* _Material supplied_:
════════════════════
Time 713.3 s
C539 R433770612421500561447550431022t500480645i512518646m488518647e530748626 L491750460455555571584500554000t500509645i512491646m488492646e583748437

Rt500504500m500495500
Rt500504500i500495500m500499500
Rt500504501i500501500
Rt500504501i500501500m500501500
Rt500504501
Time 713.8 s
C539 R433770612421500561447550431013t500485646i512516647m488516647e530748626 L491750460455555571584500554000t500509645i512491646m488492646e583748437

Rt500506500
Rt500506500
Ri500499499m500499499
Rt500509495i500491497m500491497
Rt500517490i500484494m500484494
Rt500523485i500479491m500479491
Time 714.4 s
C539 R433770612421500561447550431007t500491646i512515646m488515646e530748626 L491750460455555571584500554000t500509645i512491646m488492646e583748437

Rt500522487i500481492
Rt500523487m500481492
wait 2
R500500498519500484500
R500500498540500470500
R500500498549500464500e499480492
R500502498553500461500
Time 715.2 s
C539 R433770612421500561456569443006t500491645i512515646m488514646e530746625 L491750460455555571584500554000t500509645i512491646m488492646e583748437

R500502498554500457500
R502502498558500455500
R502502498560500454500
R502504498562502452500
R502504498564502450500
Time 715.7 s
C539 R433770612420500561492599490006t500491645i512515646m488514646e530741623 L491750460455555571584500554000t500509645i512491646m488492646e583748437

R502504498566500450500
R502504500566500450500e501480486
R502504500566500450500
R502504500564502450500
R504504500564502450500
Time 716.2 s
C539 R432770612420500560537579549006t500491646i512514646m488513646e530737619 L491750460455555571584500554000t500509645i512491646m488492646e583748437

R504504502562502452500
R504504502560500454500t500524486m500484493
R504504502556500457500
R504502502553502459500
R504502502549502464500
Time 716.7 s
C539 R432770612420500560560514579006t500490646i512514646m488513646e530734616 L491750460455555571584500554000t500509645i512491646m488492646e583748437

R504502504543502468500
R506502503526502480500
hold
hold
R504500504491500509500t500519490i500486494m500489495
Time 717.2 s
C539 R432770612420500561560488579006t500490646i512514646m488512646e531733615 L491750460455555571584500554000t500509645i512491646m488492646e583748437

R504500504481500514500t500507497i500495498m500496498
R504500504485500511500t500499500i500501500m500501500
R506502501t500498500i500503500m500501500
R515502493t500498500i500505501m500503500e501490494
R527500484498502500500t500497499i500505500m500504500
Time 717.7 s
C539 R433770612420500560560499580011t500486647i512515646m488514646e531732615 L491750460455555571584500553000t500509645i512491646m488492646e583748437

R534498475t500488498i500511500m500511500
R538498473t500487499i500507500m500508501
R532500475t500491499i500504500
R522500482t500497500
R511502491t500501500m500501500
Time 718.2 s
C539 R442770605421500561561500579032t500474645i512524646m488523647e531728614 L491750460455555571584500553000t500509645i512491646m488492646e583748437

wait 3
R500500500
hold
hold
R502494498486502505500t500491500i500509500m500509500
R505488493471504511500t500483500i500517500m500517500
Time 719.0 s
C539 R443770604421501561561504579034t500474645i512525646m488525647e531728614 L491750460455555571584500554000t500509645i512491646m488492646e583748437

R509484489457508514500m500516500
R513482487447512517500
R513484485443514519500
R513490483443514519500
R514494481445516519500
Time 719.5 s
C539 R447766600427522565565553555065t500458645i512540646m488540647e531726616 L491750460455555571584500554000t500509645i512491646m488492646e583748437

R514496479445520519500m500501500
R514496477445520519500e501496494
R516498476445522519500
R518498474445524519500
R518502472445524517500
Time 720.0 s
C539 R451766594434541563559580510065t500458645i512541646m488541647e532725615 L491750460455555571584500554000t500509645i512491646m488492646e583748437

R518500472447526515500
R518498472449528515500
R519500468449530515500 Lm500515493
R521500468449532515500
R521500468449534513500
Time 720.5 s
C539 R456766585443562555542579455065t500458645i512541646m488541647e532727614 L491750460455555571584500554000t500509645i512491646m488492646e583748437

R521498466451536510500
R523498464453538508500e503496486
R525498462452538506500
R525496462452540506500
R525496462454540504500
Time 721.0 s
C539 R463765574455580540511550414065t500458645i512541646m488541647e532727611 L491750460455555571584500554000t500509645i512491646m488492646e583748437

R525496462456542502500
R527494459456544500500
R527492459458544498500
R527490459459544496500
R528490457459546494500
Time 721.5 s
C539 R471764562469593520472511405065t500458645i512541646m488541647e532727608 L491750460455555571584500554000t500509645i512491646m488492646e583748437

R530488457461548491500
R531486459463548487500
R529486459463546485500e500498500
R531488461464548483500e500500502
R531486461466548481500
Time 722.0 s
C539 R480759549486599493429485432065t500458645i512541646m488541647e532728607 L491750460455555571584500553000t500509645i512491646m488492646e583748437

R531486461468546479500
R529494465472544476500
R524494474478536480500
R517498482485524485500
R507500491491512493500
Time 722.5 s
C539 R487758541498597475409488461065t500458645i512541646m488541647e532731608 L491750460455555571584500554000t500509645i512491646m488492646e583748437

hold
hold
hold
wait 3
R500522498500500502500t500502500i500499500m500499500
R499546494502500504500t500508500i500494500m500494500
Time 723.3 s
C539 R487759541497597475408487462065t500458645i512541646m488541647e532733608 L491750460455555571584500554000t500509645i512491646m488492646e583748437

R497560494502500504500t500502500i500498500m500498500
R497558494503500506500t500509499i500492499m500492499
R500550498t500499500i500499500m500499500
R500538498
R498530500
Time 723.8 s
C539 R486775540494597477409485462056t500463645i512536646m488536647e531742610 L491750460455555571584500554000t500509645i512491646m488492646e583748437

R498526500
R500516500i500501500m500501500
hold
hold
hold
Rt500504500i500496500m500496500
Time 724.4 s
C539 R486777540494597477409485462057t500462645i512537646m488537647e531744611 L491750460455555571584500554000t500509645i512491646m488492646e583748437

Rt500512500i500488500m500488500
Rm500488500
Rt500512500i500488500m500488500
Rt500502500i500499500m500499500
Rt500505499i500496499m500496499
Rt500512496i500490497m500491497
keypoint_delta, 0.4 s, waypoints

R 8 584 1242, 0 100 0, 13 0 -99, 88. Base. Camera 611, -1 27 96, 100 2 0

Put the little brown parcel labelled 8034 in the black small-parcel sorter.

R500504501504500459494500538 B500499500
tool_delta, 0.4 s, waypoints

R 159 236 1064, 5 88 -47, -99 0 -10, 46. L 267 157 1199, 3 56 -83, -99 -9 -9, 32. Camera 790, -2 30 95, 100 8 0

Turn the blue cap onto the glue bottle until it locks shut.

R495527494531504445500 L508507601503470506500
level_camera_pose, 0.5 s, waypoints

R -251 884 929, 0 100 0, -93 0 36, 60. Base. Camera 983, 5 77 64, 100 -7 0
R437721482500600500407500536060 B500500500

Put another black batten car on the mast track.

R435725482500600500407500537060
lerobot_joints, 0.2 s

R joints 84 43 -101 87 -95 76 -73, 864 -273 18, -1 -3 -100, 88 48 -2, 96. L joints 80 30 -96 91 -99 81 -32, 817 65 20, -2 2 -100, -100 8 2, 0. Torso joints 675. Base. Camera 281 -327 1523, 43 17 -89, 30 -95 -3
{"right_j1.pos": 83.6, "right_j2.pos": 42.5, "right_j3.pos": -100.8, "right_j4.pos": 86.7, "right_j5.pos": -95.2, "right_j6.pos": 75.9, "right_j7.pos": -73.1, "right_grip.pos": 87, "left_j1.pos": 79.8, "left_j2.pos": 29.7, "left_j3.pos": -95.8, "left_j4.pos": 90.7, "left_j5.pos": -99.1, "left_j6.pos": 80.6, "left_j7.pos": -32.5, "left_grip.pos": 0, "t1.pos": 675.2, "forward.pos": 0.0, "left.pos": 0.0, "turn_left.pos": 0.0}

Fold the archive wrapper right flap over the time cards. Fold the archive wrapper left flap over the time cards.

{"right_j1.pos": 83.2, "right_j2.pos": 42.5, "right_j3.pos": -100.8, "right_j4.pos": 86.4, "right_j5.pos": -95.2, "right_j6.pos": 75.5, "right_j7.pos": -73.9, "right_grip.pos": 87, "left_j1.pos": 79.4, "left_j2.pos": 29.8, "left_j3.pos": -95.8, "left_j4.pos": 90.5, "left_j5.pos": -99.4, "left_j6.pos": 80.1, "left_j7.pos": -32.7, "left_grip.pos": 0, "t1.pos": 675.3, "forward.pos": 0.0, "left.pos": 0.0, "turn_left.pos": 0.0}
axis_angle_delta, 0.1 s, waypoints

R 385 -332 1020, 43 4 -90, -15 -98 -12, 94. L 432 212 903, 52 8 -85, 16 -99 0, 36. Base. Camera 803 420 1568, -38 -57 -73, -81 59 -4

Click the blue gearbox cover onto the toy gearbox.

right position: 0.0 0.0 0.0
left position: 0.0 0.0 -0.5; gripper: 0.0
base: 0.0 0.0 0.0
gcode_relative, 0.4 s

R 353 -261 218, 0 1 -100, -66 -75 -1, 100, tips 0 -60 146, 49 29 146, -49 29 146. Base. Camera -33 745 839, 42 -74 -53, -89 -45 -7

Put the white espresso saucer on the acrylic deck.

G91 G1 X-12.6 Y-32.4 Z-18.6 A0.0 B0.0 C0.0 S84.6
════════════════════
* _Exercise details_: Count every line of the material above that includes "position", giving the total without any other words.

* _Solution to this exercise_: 2